Thomas Clark, General Counsel

Thomas Clark
General Counsel
Asian Development Bank

A strong rule of law is both an outcome and enabler to achieving the Sustainable Development Goals, as well as ADB’s Strategy 2030 of achieving a prosperous, inclusive, resilient and sustainable Asia and the Pacific.

ADB’s Office of the General Counsel (OGC) has a long-standing commitment to strengthening the rule of law through its Law and Policy Reform (LPR) Program. Since 1995, the LPR Program has helped to create and modernize laws and systems that encourage investment, respect property rights and contracts, reduce inequities and strengthen institutions. Despite its modest size, the LPR Program has been able to demonstrate meaningful impact through well-targeted interventions and building on lessons learned over the years.

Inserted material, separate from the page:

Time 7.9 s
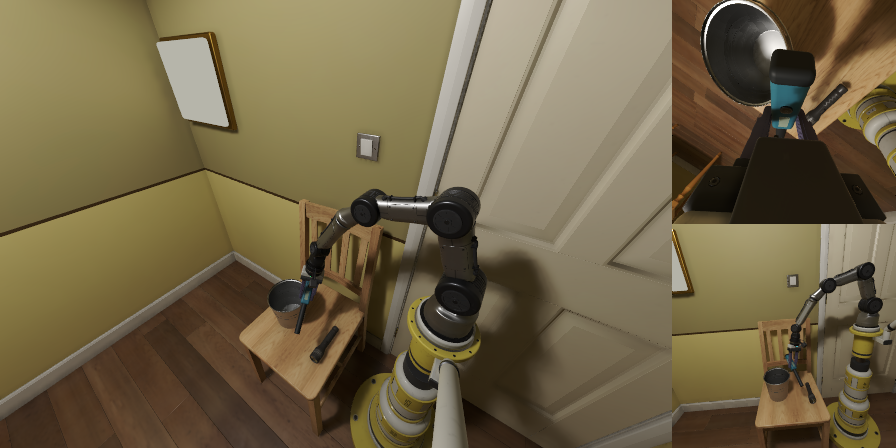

The central premise of the LPR Program is that a functioning legal system is essential to inclusive and sustainable development. Such a system is anchored on the rule of law and comprises a comprehensive legal framework and effective judicial, regulatory, and administrative institutions that establish, implement, and enforce laws and regulations fairly, consistently, ethically and predictably.

Under the LPR Program, our lawyers design, process and implement technical assistance projects directly to ADB developing member countries (DMCs) in areas relating to legal and judicial reforms. It covers eight focus areas: (i) Anti-Money Laundering and Combating the Financing of Terrorism; (ii) Digital Economy; (iii) Domestic Resource Mobilization and International Tax Cooperation; (iv) Environmental Protection and Climate Change; (v) Financial Sector Development; (vi) Inclusive Growth and Access to Justice (including Gender Equality); (vii) Private Sector Development; and (viii) Public-Private Partnerships. We also provide implementation support to ADB’s operational departments on various LPR interventions.

The LPR Program is guided by a four-pronged REES benchmark:

  • Is our technical assistance RELEVANT and appropriate to the circumstances of the DMCs? Is it closely connected to the DMCs’ national development plans and ADB’s country partnership strategies?
  • Is our technical assistance EFFECTIVE in assisting DMCs achieve their national objectives and priorities, as well as international commitments? Does it help create a legal system that encourages investment; respects human, contractual, and property rights; and reduces inequities?
  • Is our technical assistance EFFICIENT and well-targeted? Is it designed to maximize impact with the available resources?
  • Is our technical assistance SUSTAINABLE? Does it strengthen legal and judicial institutions and their human capital?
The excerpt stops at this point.